D: Sempre con la stessa Università, grazie alla
collaborazione tra il professor Mario Micheli, docente di Storia e tecnica del restauro
e la Dottoressa Maria Letizia Sagù, responsabile d’Archivio, hai avuto modo di
far parte di un progetto innovativo e pioneristico, che lega la storia
dell’arte all’archivistica.
Ci racconti di cosa si tratta?
R: Tecnicamente, si tratta di comporre una scheda dettagliata
(su foglio access appositamente concepito) per ognuno dei fascicoli contenuti
in ogni “busta”, più semplicemente un faldone di documenti, facenti parte del
fondo della Direzione Generale Antichità e Belle Arti, nel nostro caso
principalmente la divisione che va dal 1908 al 1924. Lo scopo è quello di
salvaguardare un vasto patrimonio documentario, potendo andare avanti ancora
per molto con questo tipo lavoro, ed assicurare agli studiosi di domani una più
rapida ed affidabile ricerca d’archivio, rendendo digitale la consultazione del
lavoro effettuato. Vastissimo è il materiale che avrebbe bisogno di questo tipo
di iniziativa, in molti istituti di cultura italiani, e non solo.
Romanticamente, si tratta di provare la meraviglia che nasce dall’aprire un
nuovo fascicolo che, con molta probabilità, conterrà una storia interessante da
poter ricostruire, fotografie, planimetrie, atti ufficiali, controversie,
richieste, desideri e speranze dei personaggi che hanno reso impareggiabili
quegli anni, carteggi inediti spesso dai toni personali che con il trascorrere
dei mesi ti portano ad avere l’impressione di conoscere davvero i personaggi
che li firmano. Certo, una volta che si è imparato a leggere quelle pazzesche
firme! Potendo sfruttare quest’ambivalenza ogni studente ricercatore del team
scrive quasi dal nulla la sua tesi, ognuna con un titolo ispirato alle
tematiche trattate nel fondo.
D: Pensi che questo progetto possa aprire a nuovi sbocchi
lavorativi in un periodo di alta crisi economica ed in cui la disoccupazione è
al vertice, come quello che stiamo attraversando?
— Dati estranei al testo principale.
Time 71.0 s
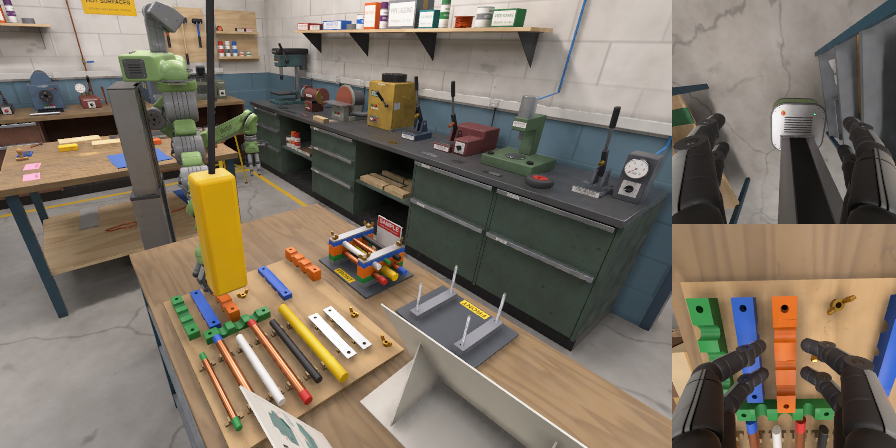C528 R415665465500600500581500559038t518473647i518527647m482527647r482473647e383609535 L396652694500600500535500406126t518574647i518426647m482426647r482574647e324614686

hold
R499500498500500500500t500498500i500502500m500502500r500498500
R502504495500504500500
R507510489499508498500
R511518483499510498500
A tal proposito, hai progetti già definiti per il futuro?
R: Questo progetto è senza dubbio sensazionale. Già il solo
lavoro di digitalizzazione e riorganizzazione degli indici vale la qualifica di
opera storica, senza contare anche tutta la schedatura. In questa fase, sebbene
non pagati, stiamo gettando le basi per una nostra ulteriore qualifica e
specializzazione, utile sen’altro per futuri, spero non troppo, sbocchi
professionali. I progetti definiti ci sono, nella loro formulazione teorica,
sai bene che ci stiamo impegnando per farci conoscere e renderli pratici, c’è
molto bisogno di noi nel mondo. In un periodo come quello che hai descritto
bene nella domanda è di fondamentale importanza sapersi mettere in gioco, ideare
qualcosa di nuovo, di pionieristico (cit.), di interessante a livello globale,
bisogna avere idee brillanti, da portare avanti con convinzione perché ancora
non si vuole accettare di non fare il lavoro per il quale si è tanto studiato.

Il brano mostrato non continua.